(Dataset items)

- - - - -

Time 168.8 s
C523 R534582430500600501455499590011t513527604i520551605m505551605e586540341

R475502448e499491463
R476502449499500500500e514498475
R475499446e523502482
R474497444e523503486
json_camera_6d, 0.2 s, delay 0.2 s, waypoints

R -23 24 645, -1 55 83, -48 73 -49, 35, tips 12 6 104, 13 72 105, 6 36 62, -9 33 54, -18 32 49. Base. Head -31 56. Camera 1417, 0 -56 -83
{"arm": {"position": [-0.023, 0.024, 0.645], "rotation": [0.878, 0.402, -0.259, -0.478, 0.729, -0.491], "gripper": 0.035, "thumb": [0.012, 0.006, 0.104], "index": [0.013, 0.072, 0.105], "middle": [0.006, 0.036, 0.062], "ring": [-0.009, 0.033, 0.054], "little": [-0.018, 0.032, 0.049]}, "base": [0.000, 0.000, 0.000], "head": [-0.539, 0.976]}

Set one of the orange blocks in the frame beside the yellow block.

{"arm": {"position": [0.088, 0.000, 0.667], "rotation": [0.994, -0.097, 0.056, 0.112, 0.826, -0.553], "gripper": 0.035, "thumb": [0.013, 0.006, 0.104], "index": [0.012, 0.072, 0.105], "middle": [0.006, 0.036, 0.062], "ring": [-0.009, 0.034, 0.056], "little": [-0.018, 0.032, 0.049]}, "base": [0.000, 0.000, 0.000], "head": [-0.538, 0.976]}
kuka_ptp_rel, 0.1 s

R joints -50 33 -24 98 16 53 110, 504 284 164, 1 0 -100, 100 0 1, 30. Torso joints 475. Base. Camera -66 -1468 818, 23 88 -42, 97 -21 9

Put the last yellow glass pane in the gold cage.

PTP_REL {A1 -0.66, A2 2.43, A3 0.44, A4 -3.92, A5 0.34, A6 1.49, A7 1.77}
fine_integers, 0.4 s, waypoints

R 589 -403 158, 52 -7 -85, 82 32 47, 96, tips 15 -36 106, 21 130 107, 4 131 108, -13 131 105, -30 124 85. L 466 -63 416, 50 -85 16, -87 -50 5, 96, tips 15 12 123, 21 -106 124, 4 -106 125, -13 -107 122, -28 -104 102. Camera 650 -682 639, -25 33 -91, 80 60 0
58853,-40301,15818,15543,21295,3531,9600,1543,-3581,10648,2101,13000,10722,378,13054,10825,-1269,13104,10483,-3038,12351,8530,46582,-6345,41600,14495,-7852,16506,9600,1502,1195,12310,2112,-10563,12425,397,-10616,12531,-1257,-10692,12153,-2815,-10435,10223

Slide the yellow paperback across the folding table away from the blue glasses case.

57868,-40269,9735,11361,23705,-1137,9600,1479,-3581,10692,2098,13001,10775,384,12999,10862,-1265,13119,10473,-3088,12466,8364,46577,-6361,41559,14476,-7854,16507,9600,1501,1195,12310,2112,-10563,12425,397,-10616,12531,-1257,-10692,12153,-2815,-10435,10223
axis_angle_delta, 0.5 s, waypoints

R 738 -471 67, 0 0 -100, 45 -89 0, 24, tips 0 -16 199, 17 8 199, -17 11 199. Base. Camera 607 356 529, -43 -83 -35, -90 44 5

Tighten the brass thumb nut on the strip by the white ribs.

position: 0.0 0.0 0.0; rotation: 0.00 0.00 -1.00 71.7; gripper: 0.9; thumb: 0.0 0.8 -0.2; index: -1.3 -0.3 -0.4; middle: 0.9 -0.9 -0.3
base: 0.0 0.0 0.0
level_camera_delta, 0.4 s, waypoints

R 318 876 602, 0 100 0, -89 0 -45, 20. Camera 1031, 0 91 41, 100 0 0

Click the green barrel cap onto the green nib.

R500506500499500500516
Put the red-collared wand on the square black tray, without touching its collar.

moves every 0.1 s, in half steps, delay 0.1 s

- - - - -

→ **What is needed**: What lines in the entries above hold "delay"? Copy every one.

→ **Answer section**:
json_camera_6d, 0.2 s, delay 0.2 s, waypoints
moves every 0.1 s, in half steps, delay 0.1 s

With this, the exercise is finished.